林玄禮淡淡的說:“那是人臣的本分,不是宗室的本分。我且問你,古代的明君哪一個是為了保護目無尊上屢屢侵犯自己的藩屬國,要向和睦相處數十年的兄弟之國開戰?看你像個博學多才的人,豈有這麽荒唐的事?”

耶律洪基擺擺手,再讓這小子說下去他倒要出風頭了,給西夏出頭這件事原本就是政治考量,並不占理:“今日請你來喝酒玩樂,不是為了爭論朝政。好侄兒,聽說你當耶律彌勒奴期間,契丹話說的也很流暢,近乎以假亂真。你哥哥派人快馬加鞭,來索取郡王朝服,朕都大大方方的給了,說起來你也算是半個遼朝的郡王。”

閑聊乃是他的特長,正好現在他們也用契丹話光明正大的議論自己,說了半天,林玄禮也切換語種:“陛下要聽聽這事的始末緣由麽?”

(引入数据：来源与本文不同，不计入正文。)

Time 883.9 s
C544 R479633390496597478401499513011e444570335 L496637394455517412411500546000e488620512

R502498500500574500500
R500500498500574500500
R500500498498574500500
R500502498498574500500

所有用契丹話貶低他娘們唧唧的人都開始咳嗽起來,但凡真有膽量的人,就當面直接罵了。

耶律洪基:“好啊,事關屬珊軍總教頭,蕭遠山當年是跟隨朕和皇後左右的親信之人。”

《遼主特供版真相》:有個神秘的覆國組織利用少林寺去襲殺蕭遠山全家,目的就是挑起宋遼戰爭,亂世謀利,然後蕭遠山潛心調查這件事,後來和出來玩的郡王偶遇,覺得很是有緣,於是一拍即合,決定把事件調查清楚,由此產生了耶律彌勒奴——宋主指定的身份計劃,遼主提供的身份證明,怎麽不能算是完美合作呢。太感人了!

蕭遠山:世事曲折離奇,往往出人意料。

喬峰:勉強學了一點,但真的很勉強…

慕容覆還和蘇轍在一起喝茶:聽不懂契丹話我真的很遺憾。

蘇轍:???我又沒有內力我什麽都聽不見。

耶律洪基:“不對啊,你不是遇襲只留下血跡,你哥哥張榜搜查你的下落麽?”

林玄禮眨眨眼:“這個一拍即合…就是他拍了我一掌,然後把我綁架了,後來說開了嘛。伯父真是明察秋毫,來喝一碗。”

耶律洪基笑著問:“你怎麽不叫他回來看看故主?”

“伯父英明神武,侄兒遠不及也。他若不來看你,還覺得我很好,倘若他來見你…”

只會覺得我更好!嘎嘎嘎嘎!

耶律洪基心情大好,看起來我的姿態還不會讓別人家心機深沈的壞小孩識破:“方才賭鬥是你贏了,大丈夫一言既出,絕不悔改。來人,把西夏使者的頭砍了,送給我的好侄兒充當見面禮。明日撤兵!”

主戰派諸人站起來:“陛下三思!!”

耶律洪基一擺手,眾人便一聲不敢再吭。

林玄禮總算松了口氣,要不然今天半夜還得來弄你,幫你大徹大悟,真累。夏天大半夜應該喝酒擼串,拉著代餐正餐喝酒閑聊,不應該趕幾十裏路來看一個糟老頭做夢。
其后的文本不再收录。